Stay ahead of bot threats

According to Davi, cybersecurity firms such as Arkose Labs specialize in advanced security measures designed to protect e-commerce sites from bot activity. They use constantly updated, highly advanced detection technology.

“We basically monitor everything the attackers do. We are able to understand how they attack and why. This allows us to improve our detection methods, improve interceptions and prevent attacks,” he said.

Bot attacks are an ever-emerging process that cuts across many different industries. When Arkose limits the attack scenario to one sector, attackers will jump to another industry or platform.

“It’s like a cat and mouse game. Currently, the attacks are the most numerous in history, but they are also the most contained,” Davie revealed.

I’m always looking for attack signals

Jain, of course, could not reveal the company’s defense secret. However, he recognized that this exploits various signals observable on e-commerce servers. These signals are divided into two categories: active and passive.

Active signals influence the end user. Passive traits work behind the scenes.
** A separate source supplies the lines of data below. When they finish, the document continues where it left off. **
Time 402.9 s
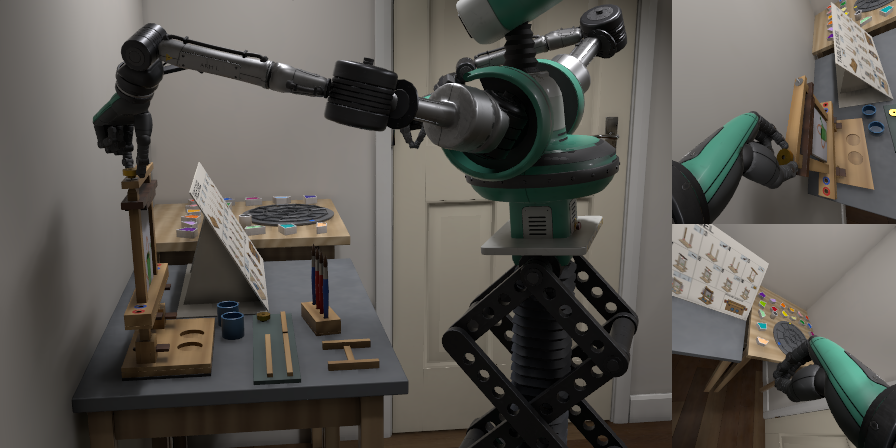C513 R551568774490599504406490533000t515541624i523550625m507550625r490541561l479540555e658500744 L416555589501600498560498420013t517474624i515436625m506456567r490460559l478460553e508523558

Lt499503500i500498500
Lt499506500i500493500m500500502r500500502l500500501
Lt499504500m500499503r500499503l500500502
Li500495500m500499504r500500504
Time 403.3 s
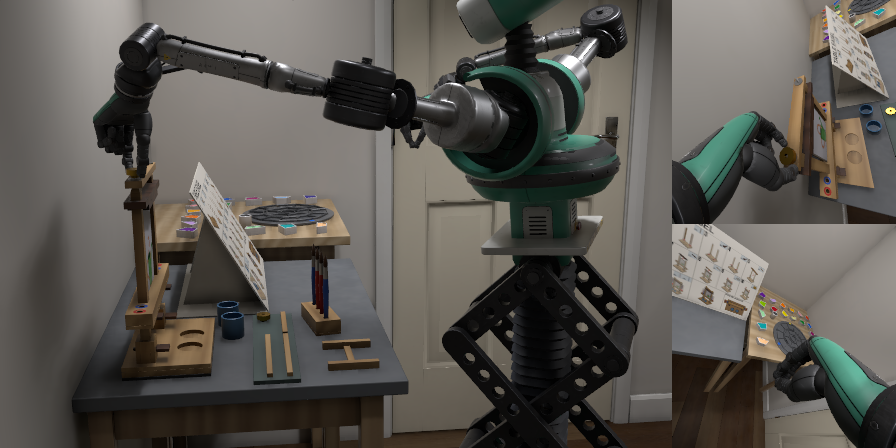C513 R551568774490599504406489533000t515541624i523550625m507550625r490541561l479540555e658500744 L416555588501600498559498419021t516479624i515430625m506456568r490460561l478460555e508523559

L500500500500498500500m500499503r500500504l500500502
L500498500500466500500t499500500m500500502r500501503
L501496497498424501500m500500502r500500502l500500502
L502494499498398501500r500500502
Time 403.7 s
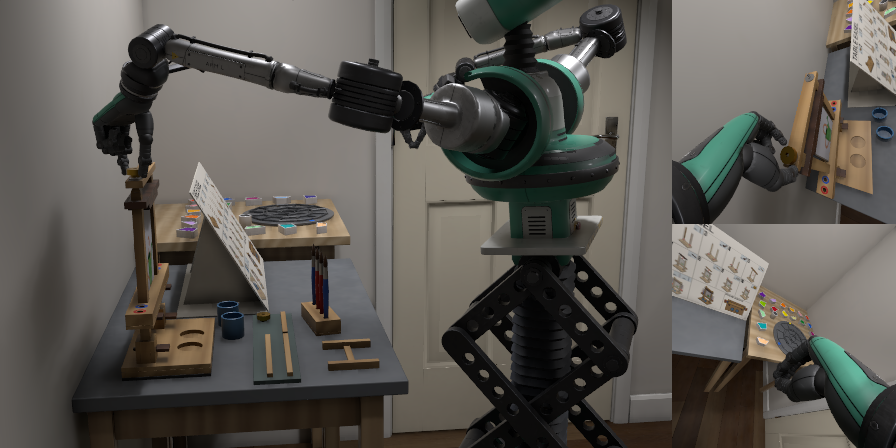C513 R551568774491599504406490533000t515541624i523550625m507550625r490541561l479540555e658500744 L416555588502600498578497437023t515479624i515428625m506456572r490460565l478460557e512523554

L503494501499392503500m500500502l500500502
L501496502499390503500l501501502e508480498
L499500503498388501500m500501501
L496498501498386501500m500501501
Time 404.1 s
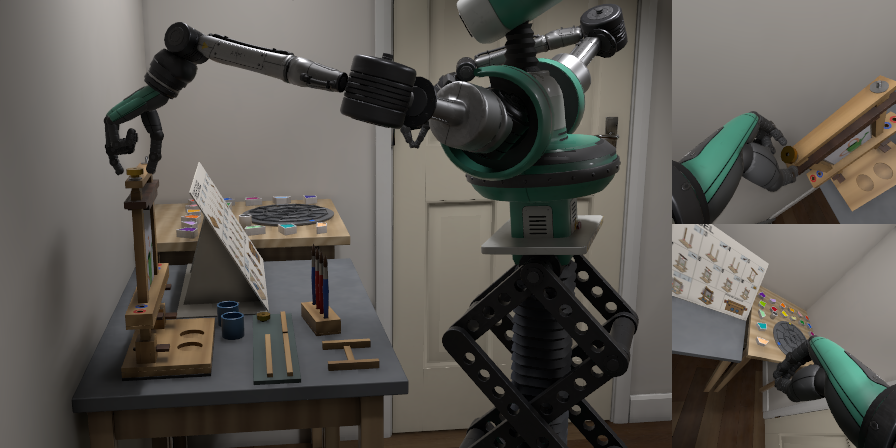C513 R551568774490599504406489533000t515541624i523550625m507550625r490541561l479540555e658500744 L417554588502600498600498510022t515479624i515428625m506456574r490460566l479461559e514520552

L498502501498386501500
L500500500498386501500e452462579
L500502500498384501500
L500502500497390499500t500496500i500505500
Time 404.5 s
For example, look for information about behavior. If you see someone trying to log in to your app but not seeing any mouse movements, the user on the other side of the login screen is probably a bot or script.

Additionally, IT teams should check lists of known bad IP addresses. Lub jeśli zauważą dużą liczbę żądań, na przykład milion żądań w ciągu 30 minut z adresu IP powiązanego z centrum danych, jest to silny wskaźnik aktywności bota.

A third common example is on-site speed testing. They monitor the number of times a specific item of transaction data occurs at specific intervals. You’re looking for anomalies or similarities to known cheating behavior.